Finally, whenever a Kafka Streams application writes records to Kafka, then it will also assign timestamps to these new
records. The way the timestamps are assigned depends on the context:
- When new output records are generated via directly processing some input record, output record timestamps are
inherited from input record timestamps directly.
- When new output records are generated via periodic functions, the output record timestamp is defined as the current
internal time of the stream task.
- For aggregations, the timestamp of the resulting update record will
be that of the latest input record that triggered the update.
For aggregations and joins, timestamps are computed using the following
rules.
- For joins (stream-stream, table-table) that have left and right input
records, the timestamp of the output record is assigned
max(left.ts, right.ts)
.
- For stream-table joins, the output record is assigned the timestamp from the
stream record.
- For aggregations, Kafka Streams also computes the
max
timestamp across all
records, per key, either globally (for non-windowed) or per-window.
- Stateless operations are assigned the timestamp of the input record.
For
flatMap
and siblings that emit multiple records, all output records
inherit the timestamp from the corresponding input record.
Other aspects of time
Tip
Know your time:
When working with time you should also make sure that additional aspects of time such as time zones and calendars
are correctly synchronized – or at least understood and traced – throughout your stream data pipelines. It often
helps, for example, to agree on specifying time information in UTC or in Unix time (such as seconds since the epoch).

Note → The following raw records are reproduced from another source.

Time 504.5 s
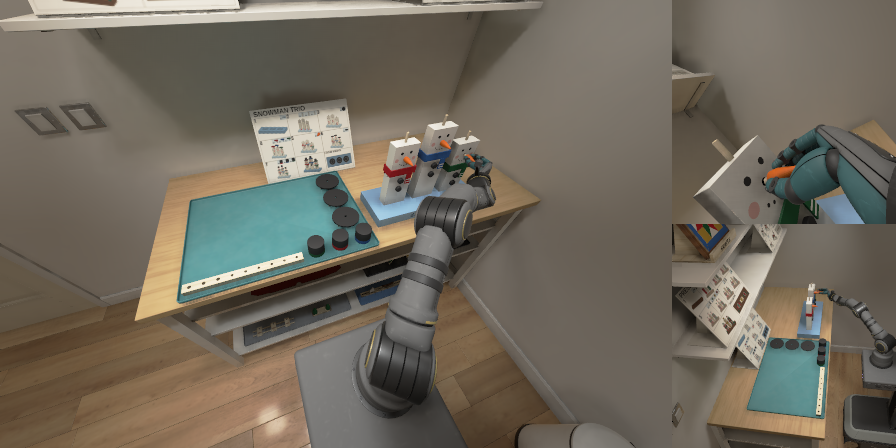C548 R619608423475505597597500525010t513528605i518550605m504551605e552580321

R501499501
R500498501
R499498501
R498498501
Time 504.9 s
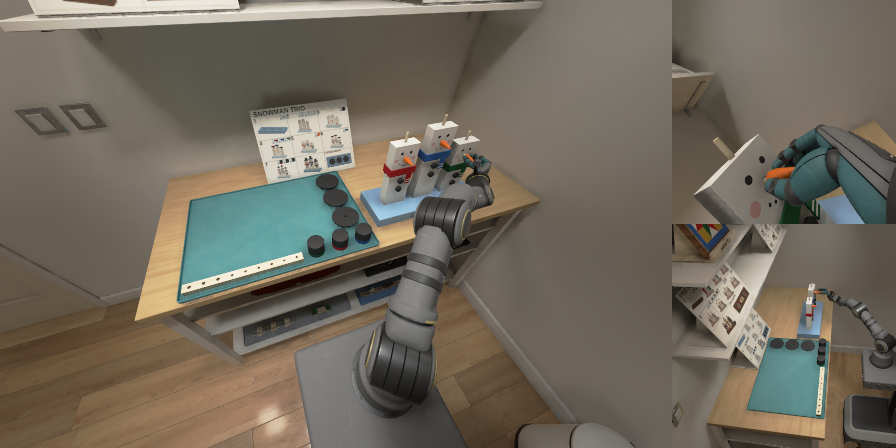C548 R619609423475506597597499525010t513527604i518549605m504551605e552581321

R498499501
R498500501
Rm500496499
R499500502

You should also not mix topics with different time semantics.
Aggregations
An aggregation operation takes one input stream or table, and yields a new table by combining multiple input records
into a single output record. Examples of aggregations are computing counts or sum.

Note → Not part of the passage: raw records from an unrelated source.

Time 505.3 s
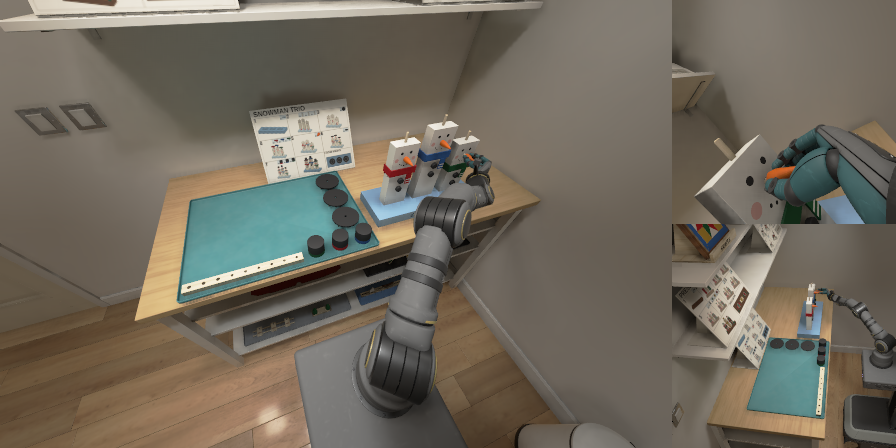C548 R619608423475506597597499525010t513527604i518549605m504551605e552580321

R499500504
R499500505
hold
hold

In the Kafka Streams DSL, an input stream of an
aggregation operation can be a KStream or a KTable, but the output
stream will always be a KTable. This allows Kafka Streams to update an aggregate value upon the out-of-order arrival of
further records after the value was produced and emitted. When such out-of-order arrival happens, the aggregating
KStream or KTable emits a new aggregate value. Because the output is a KTable, the new value is considered to overwrite
the old value with the same key in subsequent processing steps. For more information on out-of-order records, see
Out-of-Order Handling.
Joins
A join operation merges two input streams and/or tables based on the keys of their data records, and yields a new
stream/table.
The join operations available in the
Kafka Streams DSL differ based on which kinds of streams and tables are being
joined; for example, KStream-KStream joins versus KStream-KTable joins.
Windowing
Windowing lets you control how to group records that have the same key for stateful operations such as
aggregations or joins into
so-called windows. Windows are tracked per record key.
Windowing operations are
available in the Kafka Streams DSL. When
working with windows, you can specify a grace period for the window that
indicates when window results are final. This grace period controls how long
Kafka Streams will wait for out-of-order data records for a window. If a
record arrives after the grace period of a window has passed (i.e.,
record.ts
> window-end-time
+ grace-period
), the record is discarded
and will not be processed in that window.
Out-of-order records are always possible in the real world and your applications
must account for them properly. The system’s time semantics determine how
out-of-order records are handled. For processing-time, the semantics are “when
the record is being processed”, which means that the notion of out-of-order
records is not applicable. Similarly, for ingestion-time, the broker assigns
timestamps in ascending order based on topic append order; the timestamp
indicates ingestion-time only. Out-of-order records can only be considered for
event-time semantics, where timestamps are set by producers specifically to
indicate event-time. If two producers write to the same topic partition, there
is no guarantee on the event append order.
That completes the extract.